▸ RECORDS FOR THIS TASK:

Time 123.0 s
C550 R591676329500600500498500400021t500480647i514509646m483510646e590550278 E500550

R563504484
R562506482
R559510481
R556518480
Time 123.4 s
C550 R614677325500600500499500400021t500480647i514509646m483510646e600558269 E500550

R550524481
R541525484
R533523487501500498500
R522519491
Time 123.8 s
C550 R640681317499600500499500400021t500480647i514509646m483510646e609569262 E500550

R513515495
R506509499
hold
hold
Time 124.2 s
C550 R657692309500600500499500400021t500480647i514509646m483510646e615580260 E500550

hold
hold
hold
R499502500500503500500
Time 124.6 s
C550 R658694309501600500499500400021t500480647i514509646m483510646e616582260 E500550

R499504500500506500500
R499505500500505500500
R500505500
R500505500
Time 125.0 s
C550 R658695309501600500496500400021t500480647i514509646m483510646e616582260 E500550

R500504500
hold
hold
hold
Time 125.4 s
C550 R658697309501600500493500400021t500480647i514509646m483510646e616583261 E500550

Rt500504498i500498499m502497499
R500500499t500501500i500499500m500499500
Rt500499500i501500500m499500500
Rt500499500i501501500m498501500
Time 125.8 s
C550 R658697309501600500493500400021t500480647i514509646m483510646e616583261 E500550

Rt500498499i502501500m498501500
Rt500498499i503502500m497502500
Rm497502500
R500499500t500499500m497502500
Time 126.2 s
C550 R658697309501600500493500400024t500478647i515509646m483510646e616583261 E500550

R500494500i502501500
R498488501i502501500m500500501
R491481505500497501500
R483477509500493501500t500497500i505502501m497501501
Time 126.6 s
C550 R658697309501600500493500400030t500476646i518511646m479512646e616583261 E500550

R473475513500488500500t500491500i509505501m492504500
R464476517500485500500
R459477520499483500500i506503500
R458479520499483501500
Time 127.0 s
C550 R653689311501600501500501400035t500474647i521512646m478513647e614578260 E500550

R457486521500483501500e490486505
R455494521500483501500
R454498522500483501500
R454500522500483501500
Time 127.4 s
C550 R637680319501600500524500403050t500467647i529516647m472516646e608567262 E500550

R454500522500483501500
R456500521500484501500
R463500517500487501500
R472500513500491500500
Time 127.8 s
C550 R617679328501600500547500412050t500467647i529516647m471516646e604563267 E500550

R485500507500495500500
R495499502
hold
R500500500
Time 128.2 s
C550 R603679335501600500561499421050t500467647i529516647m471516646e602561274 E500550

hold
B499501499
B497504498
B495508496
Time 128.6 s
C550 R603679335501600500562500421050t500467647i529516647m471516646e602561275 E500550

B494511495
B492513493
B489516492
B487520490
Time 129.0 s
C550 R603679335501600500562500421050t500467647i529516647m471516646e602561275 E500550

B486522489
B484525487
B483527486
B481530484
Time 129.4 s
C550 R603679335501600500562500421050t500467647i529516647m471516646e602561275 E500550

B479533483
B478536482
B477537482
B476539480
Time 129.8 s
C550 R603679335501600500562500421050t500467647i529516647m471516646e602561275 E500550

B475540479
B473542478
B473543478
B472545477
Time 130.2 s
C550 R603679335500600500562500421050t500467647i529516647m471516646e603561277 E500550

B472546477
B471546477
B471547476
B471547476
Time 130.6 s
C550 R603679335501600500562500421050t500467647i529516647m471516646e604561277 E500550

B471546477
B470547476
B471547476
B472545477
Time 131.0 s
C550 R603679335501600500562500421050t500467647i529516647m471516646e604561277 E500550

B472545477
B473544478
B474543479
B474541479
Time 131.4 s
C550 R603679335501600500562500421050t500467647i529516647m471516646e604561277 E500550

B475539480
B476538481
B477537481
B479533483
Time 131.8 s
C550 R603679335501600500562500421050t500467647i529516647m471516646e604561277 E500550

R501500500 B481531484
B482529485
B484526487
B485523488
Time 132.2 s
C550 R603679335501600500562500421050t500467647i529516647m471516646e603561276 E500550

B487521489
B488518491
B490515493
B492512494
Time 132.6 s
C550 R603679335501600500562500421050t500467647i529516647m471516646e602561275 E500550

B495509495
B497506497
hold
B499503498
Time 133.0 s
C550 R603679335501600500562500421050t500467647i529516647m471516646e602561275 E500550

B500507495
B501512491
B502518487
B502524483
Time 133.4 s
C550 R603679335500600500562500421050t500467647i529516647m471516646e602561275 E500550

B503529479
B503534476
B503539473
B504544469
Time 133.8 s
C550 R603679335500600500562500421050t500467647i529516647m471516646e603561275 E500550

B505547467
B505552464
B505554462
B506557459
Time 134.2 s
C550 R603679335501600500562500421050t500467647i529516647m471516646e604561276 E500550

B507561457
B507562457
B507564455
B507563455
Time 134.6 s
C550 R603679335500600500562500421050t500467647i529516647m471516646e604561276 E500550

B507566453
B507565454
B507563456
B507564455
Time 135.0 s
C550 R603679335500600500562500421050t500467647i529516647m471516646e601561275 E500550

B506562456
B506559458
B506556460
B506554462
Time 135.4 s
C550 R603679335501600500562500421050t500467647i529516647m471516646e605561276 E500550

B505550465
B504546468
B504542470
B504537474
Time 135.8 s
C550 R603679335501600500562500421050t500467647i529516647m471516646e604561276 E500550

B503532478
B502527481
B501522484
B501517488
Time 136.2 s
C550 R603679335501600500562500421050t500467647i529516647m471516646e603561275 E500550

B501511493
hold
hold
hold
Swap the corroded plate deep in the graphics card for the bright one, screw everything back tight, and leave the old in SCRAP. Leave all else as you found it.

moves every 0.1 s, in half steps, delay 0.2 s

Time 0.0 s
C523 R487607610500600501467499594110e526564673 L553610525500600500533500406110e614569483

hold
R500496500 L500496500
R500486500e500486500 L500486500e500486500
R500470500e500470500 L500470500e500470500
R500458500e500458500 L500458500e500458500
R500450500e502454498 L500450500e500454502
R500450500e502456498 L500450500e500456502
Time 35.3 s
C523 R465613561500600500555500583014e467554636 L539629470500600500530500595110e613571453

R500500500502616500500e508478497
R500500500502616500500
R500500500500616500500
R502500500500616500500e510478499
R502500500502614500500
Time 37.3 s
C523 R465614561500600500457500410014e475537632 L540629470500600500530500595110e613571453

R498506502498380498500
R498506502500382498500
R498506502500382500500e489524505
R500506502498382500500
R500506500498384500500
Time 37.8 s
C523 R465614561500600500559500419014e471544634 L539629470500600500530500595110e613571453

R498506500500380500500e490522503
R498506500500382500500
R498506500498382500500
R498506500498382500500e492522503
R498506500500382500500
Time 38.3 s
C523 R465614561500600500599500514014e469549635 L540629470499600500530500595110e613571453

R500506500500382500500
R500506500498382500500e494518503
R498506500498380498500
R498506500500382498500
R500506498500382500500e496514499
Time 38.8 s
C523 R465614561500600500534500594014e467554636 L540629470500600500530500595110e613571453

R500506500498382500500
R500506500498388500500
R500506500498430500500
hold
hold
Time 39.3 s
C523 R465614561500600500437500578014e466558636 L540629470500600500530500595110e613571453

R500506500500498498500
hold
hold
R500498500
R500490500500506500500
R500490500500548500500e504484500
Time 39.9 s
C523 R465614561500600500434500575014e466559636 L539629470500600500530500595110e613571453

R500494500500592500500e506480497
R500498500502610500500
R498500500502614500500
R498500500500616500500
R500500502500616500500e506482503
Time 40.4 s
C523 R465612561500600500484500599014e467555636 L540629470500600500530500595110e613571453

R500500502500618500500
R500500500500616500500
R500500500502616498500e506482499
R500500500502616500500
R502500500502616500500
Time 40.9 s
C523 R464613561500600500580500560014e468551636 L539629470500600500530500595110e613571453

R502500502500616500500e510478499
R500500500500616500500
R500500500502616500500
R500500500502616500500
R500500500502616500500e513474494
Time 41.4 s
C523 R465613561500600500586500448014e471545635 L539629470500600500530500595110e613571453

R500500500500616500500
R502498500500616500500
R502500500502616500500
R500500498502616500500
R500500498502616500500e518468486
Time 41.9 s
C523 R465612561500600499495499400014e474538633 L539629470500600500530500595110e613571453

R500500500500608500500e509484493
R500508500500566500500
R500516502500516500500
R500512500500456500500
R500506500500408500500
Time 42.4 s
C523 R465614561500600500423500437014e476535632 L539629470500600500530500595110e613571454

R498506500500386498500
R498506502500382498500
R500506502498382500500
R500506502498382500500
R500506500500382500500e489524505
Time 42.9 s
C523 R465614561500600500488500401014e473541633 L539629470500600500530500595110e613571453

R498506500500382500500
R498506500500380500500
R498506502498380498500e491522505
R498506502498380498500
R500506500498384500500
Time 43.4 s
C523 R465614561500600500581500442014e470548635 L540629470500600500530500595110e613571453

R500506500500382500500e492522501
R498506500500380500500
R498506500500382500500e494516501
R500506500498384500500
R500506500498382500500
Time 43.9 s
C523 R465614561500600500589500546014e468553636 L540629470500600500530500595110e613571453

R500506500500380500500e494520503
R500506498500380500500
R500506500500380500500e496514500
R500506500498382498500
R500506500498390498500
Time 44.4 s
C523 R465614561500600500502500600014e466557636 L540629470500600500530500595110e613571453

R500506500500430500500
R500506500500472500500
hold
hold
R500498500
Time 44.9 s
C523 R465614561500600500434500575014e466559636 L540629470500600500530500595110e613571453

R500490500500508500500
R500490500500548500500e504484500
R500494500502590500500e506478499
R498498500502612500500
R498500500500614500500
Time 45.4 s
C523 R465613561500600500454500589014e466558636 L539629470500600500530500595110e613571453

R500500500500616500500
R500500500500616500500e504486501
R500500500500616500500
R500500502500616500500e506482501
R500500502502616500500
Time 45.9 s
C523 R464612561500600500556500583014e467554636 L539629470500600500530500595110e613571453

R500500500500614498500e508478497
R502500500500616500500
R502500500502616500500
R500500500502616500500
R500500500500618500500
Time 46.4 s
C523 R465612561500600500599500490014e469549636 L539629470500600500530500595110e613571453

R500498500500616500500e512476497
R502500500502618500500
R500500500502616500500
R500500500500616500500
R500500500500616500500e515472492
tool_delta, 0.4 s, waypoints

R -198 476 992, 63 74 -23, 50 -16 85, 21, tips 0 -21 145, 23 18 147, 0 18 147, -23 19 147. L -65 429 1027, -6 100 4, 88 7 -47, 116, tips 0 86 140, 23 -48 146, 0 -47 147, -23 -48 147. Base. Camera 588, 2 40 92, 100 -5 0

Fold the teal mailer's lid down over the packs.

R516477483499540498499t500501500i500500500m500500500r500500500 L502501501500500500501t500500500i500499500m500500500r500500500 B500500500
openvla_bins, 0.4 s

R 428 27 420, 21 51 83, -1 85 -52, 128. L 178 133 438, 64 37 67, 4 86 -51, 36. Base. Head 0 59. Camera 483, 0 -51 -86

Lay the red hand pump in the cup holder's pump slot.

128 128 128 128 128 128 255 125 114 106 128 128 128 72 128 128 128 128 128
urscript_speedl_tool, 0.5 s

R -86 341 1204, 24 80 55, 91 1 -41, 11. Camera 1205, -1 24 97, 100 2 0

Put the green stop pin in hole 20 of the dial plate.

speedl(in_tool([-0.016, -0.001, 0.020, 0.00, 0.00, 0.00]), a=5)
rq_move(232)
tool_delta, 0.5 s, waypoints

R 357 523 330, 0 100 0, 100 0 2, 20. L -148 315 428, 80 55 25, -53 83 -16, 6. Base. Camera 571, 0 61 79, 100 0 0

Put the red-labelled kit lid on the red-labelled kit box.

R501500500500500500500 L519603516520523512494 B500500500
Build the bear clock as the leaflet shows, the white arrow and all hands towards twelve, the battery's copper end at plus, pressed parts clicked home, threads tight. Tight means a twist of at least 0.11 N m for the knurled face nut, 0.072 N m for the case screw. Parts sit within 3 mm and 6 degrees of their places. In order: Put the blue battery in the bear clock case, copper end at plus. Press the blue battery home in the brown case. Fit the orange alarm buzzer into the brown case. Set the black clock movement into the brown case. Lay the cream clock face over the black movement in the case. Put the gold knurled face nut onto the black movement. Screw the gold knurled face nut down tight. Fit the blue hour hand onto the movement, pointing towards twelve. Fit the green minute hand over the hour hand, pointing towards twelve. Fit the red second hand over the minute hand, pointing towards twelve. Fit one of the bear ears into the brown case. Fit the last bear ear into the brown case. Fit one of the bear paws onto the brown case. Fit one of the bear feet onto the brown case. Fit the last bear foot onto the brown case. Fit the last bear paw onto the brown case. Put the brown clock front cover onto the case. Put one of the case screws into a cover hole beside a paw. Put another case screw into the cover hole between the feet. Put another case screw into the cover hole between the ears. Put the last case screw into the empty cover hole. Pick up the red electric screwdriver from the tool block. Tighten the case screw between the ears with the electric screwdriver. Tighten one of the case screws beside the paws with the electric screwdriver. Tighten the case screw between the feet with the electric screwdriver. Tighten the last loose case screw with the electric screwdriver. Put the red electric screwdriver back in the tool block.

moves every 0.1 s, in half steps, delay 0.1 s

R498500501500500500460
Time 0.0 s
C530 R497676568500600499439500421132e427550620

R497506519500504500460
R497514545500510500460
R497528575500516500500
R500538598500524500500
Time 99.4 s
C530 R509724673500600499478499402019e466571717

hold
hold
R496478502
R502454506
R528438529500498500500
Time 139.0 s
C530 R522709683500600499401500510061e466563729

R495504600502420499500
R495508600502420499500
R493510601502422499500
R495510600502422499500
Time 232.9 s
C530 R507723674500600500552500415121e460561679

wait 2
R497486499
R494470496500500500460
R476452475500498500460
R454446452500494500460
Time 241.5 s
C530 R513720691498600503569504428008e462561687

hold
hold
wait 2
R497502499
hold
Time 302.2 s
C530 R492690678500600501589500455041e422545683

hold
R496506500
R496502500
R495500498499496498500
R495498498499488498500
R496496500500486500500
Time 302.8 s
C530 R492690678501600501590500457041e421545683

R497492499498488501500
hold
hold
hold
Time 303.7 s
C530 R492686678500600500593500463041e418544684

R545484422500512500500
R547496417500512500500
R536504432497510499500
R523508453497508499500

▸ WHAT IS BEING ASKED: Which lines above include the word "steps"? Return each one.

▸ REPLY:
moves every 0.1 s, in half steps, delay 0.2 s
moves every 0.1 s, in half steps, delay 0.1 s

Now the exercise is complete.